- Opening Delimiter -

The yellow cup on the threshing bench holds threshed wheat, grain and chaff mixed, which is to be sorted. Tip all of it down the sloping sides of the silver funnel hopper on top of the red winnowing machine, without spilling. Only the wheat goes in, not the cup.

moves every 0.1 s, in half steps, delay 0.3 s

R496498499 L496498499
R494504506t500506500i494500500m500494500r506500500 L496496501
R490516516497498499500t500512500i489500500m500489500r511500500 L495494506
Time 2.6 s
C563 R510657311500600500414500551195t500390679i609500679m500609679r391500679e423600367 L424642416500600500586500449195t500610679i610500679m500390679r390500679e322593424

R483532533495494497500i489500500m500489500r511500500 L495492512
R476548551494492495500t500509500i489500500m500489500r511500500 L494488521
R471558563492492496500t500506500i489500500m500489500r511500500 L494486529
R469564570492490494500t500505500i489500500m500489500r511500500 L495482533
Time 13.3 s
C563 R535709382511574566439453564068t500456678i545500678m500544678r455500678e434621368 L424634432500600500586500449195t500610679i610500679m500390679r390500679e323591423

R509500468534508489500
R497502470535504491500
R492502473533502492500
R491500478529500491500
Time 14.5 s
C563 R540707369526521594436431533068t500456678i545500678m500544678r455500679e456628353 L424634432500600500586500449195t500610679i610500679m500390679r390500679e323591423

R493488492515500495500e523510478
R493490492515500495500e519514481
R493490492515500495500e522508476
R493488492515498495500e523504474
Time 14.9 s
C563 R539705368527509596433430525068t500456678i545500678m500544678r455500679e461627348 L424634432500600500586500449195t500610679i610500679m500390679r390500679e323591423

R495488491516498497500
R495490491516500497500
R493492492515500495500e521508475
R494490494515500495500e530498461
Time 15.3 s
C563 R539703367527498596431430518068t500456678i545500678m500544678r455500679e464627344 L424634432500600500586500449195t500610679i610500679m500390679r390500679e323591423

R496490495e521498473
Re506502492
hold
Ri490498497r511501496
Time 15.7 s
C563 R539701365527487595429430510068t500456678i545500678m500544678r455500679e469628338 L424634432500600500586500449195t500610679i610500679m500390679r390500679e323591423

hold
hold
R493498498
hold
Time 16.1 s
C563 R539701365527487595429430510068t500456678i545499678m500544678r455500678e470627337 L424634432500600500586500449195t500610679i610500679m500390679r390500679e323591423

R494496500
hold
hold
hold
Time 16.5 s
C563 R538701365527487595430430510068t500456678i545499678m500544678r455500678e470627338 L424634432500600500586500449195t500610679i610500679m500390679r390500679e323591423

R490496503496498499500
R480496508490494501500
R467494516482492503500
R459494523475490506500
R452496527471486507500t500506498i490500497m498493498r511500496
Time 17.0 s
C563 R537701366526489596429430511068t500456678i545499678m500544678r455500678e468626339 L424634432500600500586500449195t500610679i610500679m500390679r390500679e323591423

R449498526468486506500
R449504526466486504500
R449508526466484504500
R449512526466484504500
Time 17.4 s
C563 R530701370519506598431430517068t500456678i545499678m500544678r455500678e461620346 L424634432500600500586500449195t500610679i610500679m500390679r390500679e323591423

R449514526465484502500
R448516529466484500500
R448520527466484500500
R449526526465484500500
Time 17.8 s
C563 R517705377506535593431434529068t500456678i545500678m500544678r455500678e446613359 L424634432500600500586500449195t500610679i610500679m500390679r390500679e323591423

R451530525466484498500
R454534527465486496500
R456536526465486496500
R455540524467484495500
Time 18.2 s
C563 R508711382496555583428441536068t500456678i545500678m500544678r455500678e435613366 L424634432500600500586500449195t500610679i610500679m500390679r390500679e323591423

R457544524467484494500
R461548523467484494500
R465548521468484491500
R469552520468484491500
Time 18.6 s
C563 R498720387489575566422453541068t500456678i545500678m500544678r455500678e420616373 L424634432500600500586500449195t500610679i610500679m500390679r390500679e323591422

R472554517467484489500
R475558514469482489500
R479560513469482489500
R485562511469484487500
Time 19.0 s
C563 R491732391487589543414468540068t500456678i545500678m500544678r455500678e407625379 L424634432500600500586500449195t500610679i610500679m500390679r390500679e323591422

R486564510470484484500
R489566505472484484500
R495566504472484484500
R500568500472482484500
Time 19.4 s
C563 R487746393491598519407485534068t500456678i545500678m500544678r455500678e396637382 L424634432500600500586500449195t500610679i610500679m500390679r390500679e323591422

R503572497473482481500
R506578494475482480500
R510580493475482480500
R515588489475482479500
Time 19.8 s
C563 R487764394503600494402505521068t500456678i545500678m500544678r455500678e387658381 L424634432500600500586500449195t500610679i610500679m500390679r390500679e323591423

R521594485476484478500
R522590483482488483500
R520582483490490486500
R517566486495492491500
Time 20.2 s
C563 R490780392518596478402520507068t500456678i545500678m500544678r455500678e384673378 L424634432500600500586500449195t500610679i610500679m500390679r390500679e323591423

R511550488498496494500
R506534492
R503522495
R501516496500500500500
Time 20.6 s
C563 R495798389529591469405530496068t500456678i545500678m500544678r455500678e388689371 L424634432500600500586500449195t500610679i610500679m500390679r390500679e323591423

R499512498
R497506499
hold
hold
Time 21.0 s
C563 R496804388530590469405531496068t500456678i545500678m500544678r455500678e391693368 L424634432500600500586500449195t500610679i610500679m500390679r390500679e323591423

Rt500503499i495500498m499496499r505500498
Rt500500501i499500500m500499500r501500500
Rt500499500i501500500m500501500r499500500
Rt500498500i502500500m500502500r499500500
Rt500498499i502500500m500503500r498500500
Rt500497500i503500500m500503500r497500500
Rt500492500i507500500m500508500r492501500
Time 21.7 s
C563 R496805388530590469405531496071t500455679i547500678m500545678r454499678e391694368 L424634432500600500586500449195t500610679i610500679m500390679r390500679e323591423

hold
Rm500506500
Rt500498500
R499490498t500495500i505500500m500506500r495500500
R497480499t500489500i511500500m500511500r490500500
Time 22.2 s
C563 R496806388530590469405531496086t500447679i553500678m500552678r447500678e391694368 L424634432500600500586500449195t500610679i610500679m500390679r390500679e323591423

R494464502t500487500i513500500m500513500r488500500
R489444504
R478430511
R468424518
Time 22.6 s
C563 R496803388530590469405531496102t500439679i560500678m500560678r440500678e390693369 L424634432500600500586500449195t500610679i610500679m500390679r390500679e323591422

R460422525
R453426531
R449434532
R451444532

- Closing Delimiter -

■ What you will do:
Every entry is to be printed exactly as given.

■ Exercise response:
The yellow cup on the threshing bench holds threshed wheat, grain and chaff mixed, which is to be sorted. Tip all of it down the sloping sides of the silver funnel hopper on top of the red winnowing machine, without spilling. Only the wheat goes in, not the cup.

moves every 0.1 s, in half steps, delay 0.3 s

R496498499 L496498499
R494504506t500506500i494500500m500494500r506500500 L496496501
R490516516497498499500t500512500i489500500m500489500r511500500 L495494506
Time 2.6 s
C563 R510657311500600500414500551195t500390679i609500679m500609679r391500679e423600367 L424642416500600500586500449195t500610679i610500679m500390679r390500679e322593424

R483532533495494497500i489500500m500489500r511500500 L495492512
R476548551494492495500t500509500i489500500m500489500r511500500 L494488521
R471558563492492496500t500506500i489500500m500489500r511500500 L494486529
R469564570492490494500t500505500i489500500m500489500r511500500 L495482533
Time 13.3 s
C563 R535709382511574566439453564068t500456678i545500678m500544678r455500678e434621368 L424634432500600500586500449195t500610679i610500679m500390679r390500679e323591423

R509500468534508489500
R497502470535504491500
R492502473533502492500
R491500478529500491500
Time 14.5 s
C563 R540707369526521594436431533068t500456678i545500678m500544678r455500679e456628353 L424634432500600500586500449195t500610679i610500679m500390679r390500679e323591423

R493488492515500495500e523510478
R493490492515500495500e519514481
R493490492515500495500e522508476
R493488492515498495500e523504474
Time 14.9 s
C563 R539705368527509596433430525068t500456678i545500678m500544678r455500679e461627348 L424634432500600500586500449195t500610679i610500679m500390679r390500679e323591423

R495488491516498497500
R495490491516500497500
R493492492515500495500e521508475
R494490494515500495500e530498461
Time 15.3 s
C563 R539703367527498596431430518068t500456678i545500678m500544678r455500679e464627344 L424634432500600500586500449195t500610679i610500679m500390679r390500679e323591423

R496490495e521498473
Re506502492
hold
Ri490498497r511501496
Time 15.7 s
C563 R539701365527487595429430510068t500456678i545500678m500544678r455500679e469628338 L424634432500600500586500449195t500610679i610500679m500390679r390500679e323591423

hold
hold
R493498498
hold
Time 16.1 s
C563 R539701365527487595429430510068t500456678i545499678m500544678r455500678e470627337 L424634432500600500586500449195t500610679i610500679m500390679r390500679e323591423

R494496500
hold
hold
hold
Time 16.5 s
C563 R538701365527487595430430510068t500456678i545499678m500544678r455500678e470627338 L424634432500600500586500449195t500610679i610500679m500390679r390500679e323591423

R490496503496498499500
R480496508490494501500
R467494516482492503500
R459494523475490506500
R452496527471486507500t500506498i490500497m498493498r511500496
Time 17.0 s
C563 R537701366526489596429430511068t500456678i545499678m500544678r455500678e468626339 L424634432500600500586500449195t500610679i610500679m500390679r390500679e323591423

R449498526468486506500
R449504526466486504500
R449508526466484504500
R449512526466484504500
Time 17.4 s
C563 R530701370519506598431430517068t500456678i545499678m500544678r455500678e461620346 L424634432500600500586500449195t500610679i610500679m500390679r390500679e323591423

R449514526465484502500
R448516529466484500500
R448520527466484500500
R449526526465484500500
Time 17.8 s
C563 R517705377506535593431434529068t500456678i545500678m500544678r455500678e446613359 L424634432500600500586500449195t500610679i610500679m500390679r390500679e323591423

R451530525466484498500
R454534527465486496500
R456536526465486496500
R455540524467484495500
Time 18.2 s
C563 R508711382496555583428441536068t500456678i545500678m500544678r455500678e435613366 L424634432500600500586500449195t500610679i610500679m500390679r390500679e323591423

R457544524467484494500
R461548523467484494500
R465548521468484491500
R469552520468484491500
Time 18.6 s
C563 R498720387489575566422453541068t500456678i545500678m500544678r455500678e420616373 L424634432500600500586500449195t500610679i610500679m500390679r390500679e323591422

R472554517467484489500
R475558514469482489500
R479560513469482489500
R485562511469484487500
Time 19.0 s
C563 R491732391487589543414468540068t500456678i545500678m500544678r455500678e407625379 L424634432500600500586500449195t500610679i610500679m500390679r390500679e323591422

R486564510470484484500
R489566505472484484500
R495566504472484484500
R500568500472482484500
Time 19.4 s
C563 R487746393491598519407485534068t500456678i545500678m500544678r455500678e396637382 L424634432500600500586500449195t500610679i610500679m500390679r390500679e323591422

R503572497473482481500
R506578494475482480500
R510580493475482480500
R515588489475482479500
Time 19.8 s
C563 R487764394503600494402505521068t500456678i545500678m500544678r455500678e387658381 L424634432500600500586500449195t500610679i610500679m500390679r390500679e323591423

R521594485476484478500
R522590483482488483500
R520582483490490486500
R517566486495492491500
Time 20.2 s
C563 R490780392518596478402520507068t500456678i545500678m500544678r455500678e384673378 L424634432500600500586500449195t500610679i610500679m500390679r390500679e323591423

R511550488498496494500
R506534492
R503522495
R501516496500500500500
Time 20.6 s
C563 R495798389529591469405530496068t500456678i545500678m500544678r455500678e388689371 L424634432500600500586500449195t500610679i610500679m500390679r390500679e323591423

R499512498
R497506499
hold
hold
Time 21.0 s
C563 R496804388530590469405531496068t500456678i545500678m500544678r455500678e391693368 L424634432500600500586500449195t500610679i610500679m500390679r390500679e323591423

Rt500503499i495500498m499496499r505500498
Rt500500501i499500500m500499500r501500500
Rt500499500i501500500m500501500r499500500
Rt500498500i502500500m500502500r499500500
Rt500498499i502500500m500503500r498500500
Rt500497500i503500500m500503500r497500500
Rt500492500i507500500m500508500r492501500
Time 21.7 s
C563 R496805388530590469405531496071t500455679i547500678m500545678r454499678e391694368 L424634432500600500586500449195t500610679i610500679m500390679r390500679e323591423

hold
Rm500506500
Rt500498500
R499490498t500495500i505500500m500506500r495500500
R497480499t500489500i511500500m500511500r490500500
Time 22.2 s
C563 R496806388530590469405531496086t500447679i553500678m500552678r447500678e391694368 L424634432500600500586500449195t500610679i610500679m500390679r390500679e323591423

R494464502t500487500i513500500m500513500r488500500
R489444504
R478430511
R468424518
Time 22.6 s
C563 R496803388530590469405531496102t500439679i560500678m500560678r440500678e390693369 L424634432500600500586500449195t500610679i610500679m500390679r390500679e323591422

R460422525
R453426531
R449434532
R451444532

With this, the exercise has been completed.